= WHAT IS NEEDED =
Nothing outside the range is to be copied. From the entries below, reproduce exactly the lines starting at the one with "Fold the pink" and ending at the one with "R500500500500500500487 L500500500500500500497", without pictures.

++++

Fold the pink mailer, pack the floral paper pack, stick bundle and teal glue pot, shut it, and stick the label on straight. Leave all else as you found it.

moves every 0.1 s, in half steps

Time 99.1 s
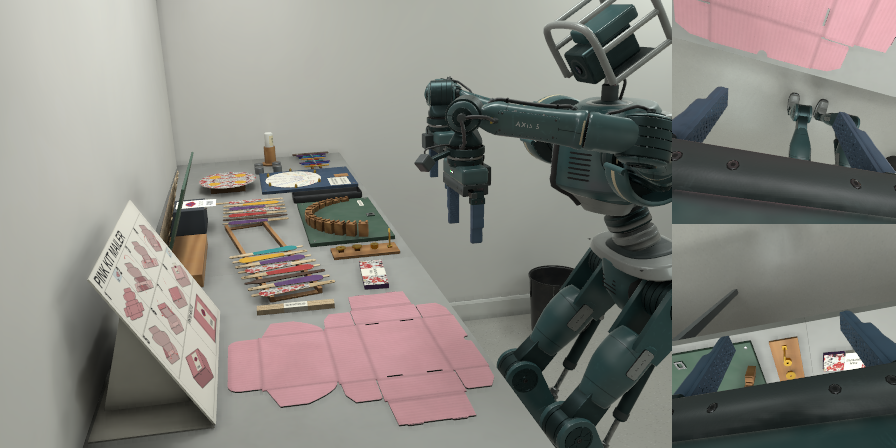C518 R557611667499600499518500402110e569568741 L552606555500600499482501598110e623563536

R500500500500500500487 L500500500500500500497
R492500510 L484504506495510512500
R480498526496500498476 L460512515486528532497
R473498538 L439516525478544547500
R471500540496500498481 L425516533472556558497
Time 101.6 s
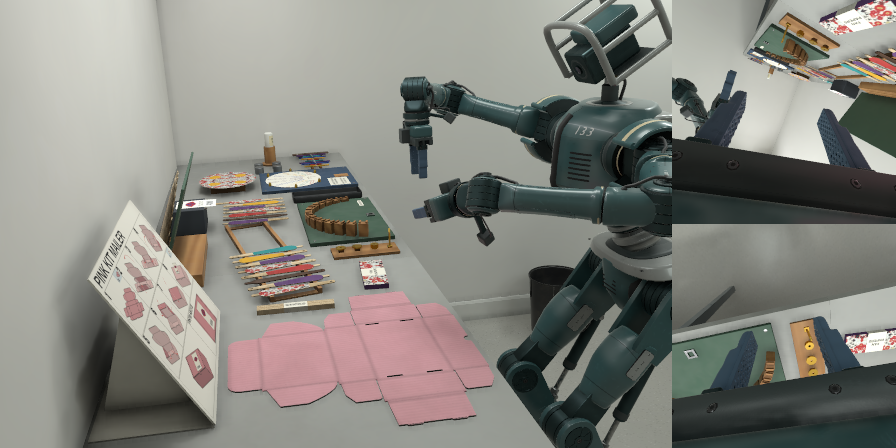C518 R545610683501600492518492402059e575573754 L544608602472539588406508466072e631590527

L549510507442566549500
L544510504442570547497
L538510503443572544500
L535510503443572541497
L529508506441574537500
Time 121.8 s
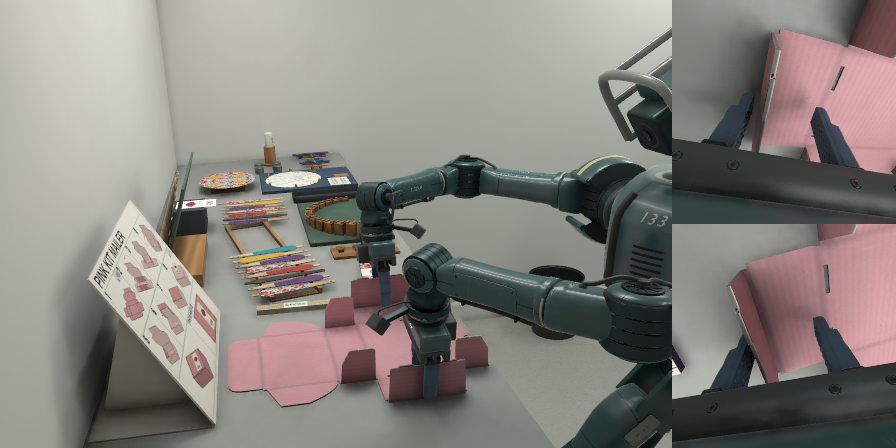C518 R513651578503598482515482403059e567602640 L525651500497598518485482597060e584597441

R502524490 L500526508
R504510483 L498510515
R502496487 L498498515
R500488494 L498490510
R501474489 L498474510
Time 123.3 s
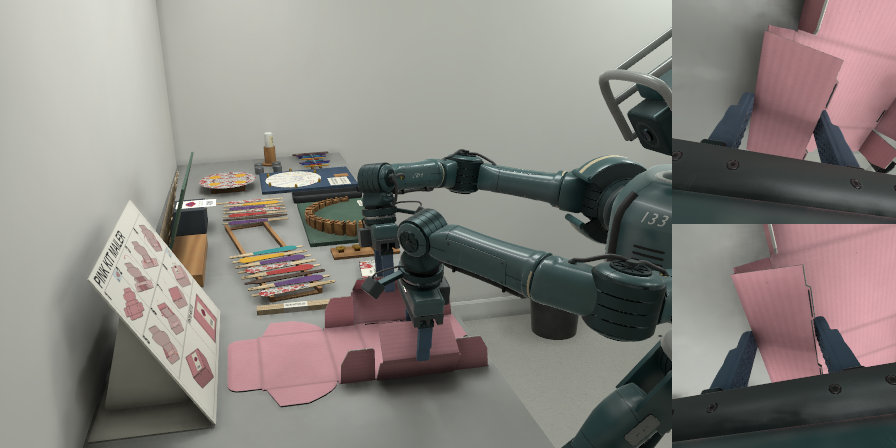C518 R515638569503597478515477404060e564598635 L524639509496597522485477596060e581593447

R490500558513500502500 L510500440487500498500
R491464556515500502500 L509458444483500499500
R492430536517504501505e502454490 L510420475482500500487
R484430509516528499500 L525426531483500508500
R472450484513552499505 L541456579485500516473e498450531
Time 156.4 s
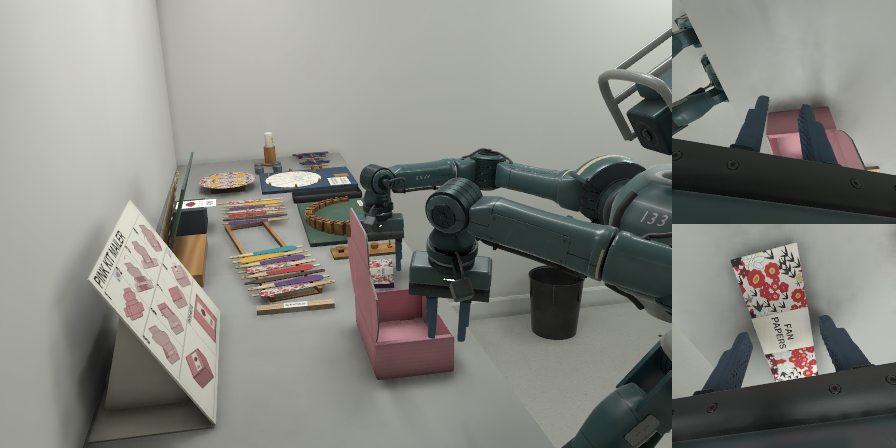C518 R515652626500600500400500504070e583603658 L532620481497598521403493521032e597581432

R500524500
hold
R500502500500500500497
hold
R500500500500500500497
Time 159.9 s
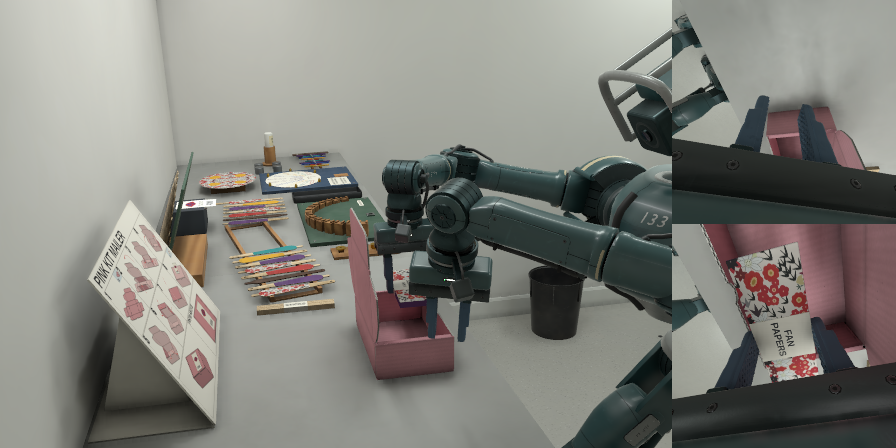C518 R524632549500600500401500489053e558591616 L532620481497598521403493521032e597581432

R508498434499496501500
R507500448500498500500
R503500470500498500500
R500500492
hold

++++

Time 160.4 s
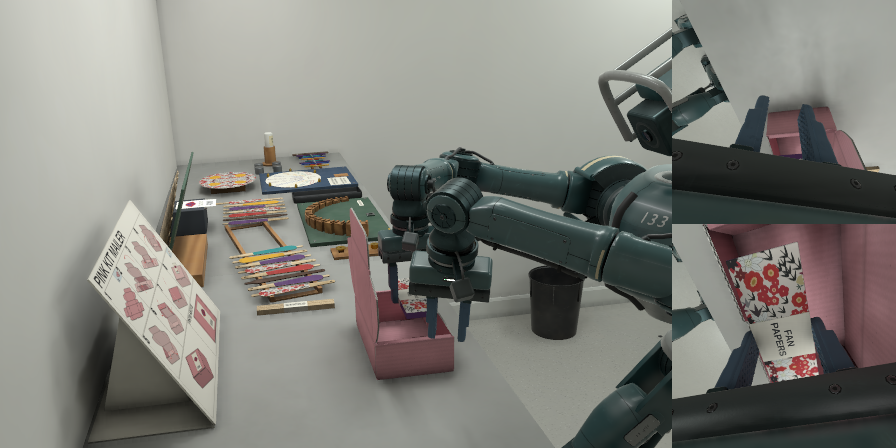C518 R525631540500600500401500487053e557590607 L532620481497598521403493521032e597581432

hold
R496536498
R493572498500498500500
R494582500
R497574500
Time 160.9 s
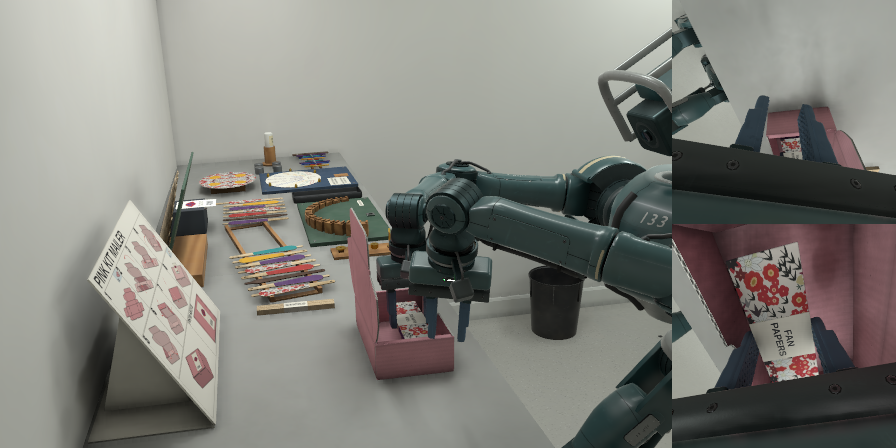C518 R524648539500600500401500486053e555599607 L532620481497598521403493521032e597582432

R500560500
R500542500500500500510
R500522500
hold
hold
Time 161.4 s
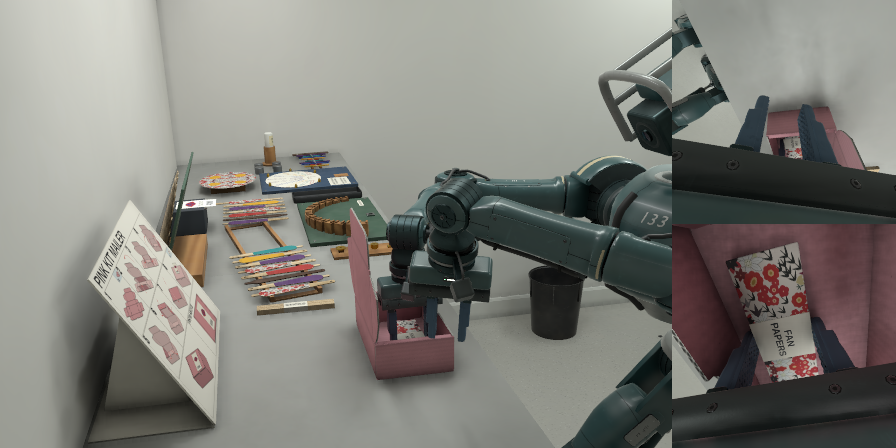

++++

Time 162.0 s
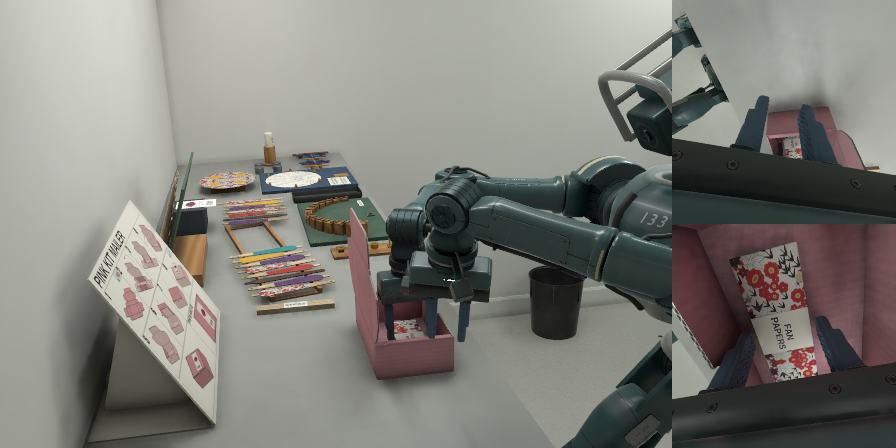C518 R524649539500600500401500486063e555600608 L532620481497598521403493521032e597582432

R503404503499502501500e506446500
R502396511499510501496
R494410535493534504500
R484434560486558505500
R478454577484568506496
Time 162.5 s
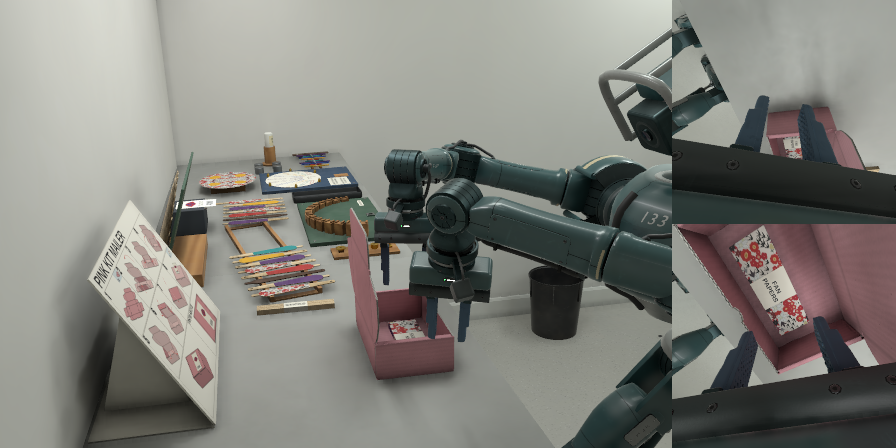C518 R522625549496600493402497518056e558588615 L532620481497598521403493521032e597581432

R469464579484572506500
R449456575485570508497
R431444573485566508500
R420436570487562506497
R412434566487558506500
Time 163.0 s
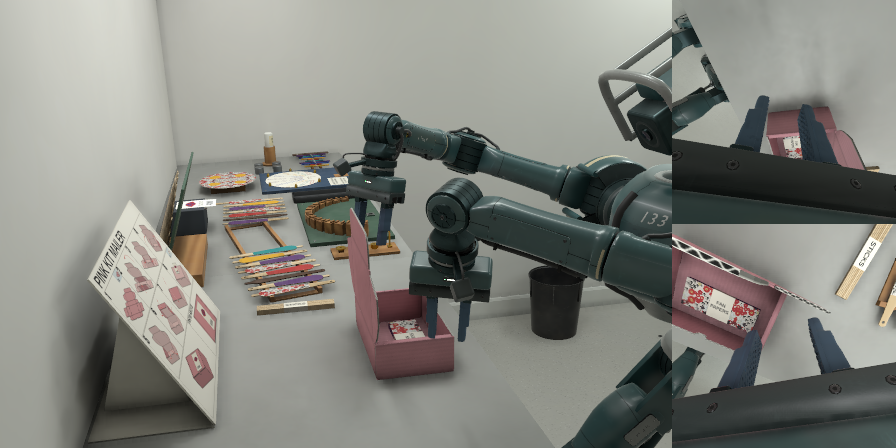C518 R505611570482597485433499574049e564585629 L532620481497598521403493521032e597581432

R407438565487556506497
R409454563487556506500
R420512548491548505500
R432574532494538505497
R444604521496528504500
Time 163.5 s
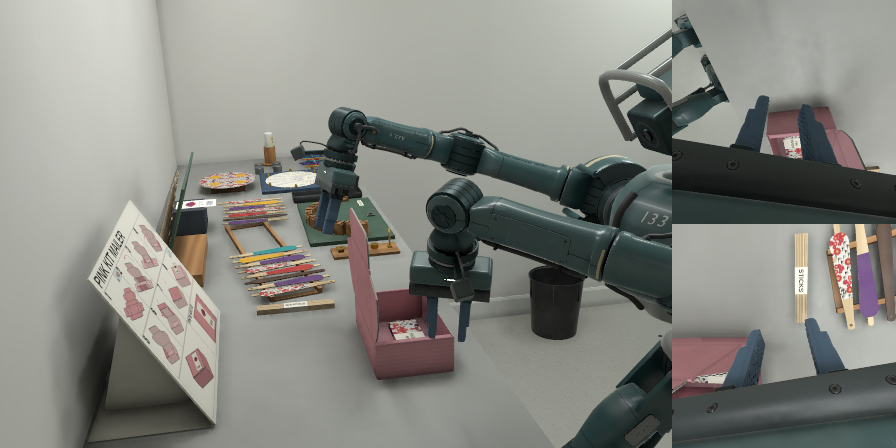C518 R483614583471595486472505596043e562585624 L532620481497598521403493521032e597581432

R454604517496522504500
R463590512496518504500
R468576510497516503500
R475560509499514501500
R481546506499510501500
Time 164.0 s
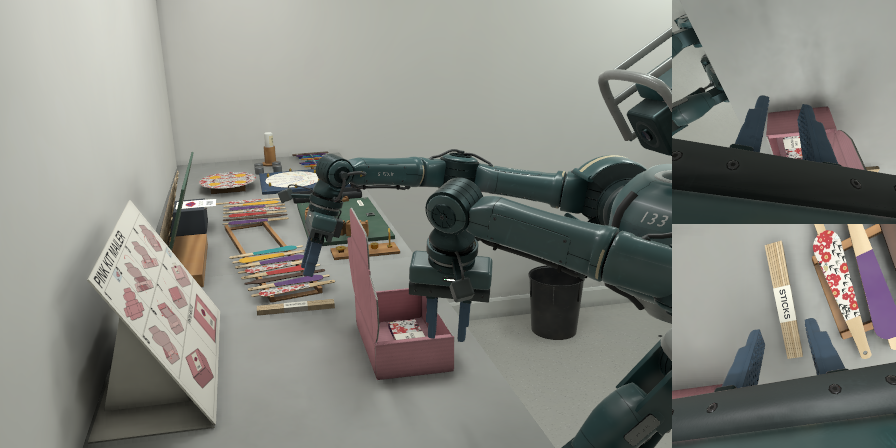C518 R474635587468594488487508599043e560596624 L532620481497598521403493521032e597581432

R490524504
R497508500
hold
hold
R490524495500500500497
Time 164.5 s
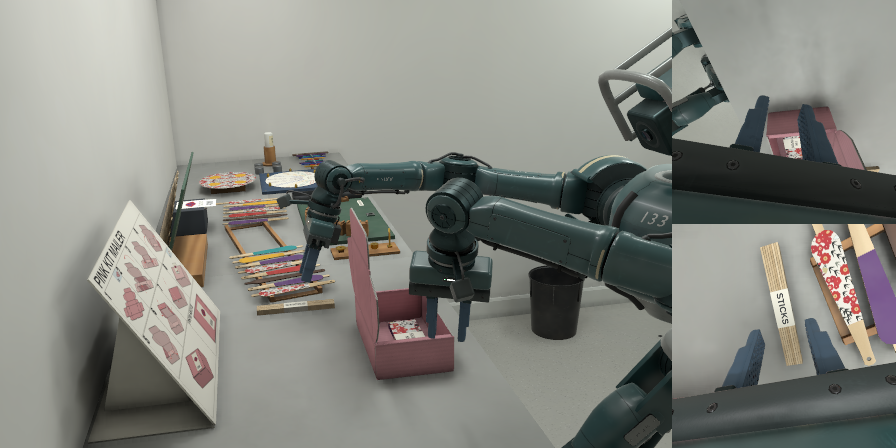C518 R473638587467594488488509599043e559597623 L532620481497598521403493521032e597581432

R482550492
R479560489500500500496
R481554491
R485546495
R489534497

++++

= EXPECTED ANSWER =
Fold the pink mailer, pack the floral paper pack, stick bundle and teal glue pot, shut it, and stick the label on straight. Leave all else as you found it.

moves every 0.1 s, in half steps

Time 99.1 s
C518 R557611667499600499518500402110e569568741 L552606555500600499482501598110e623563536

R500500500500500500487 L500500500500500500497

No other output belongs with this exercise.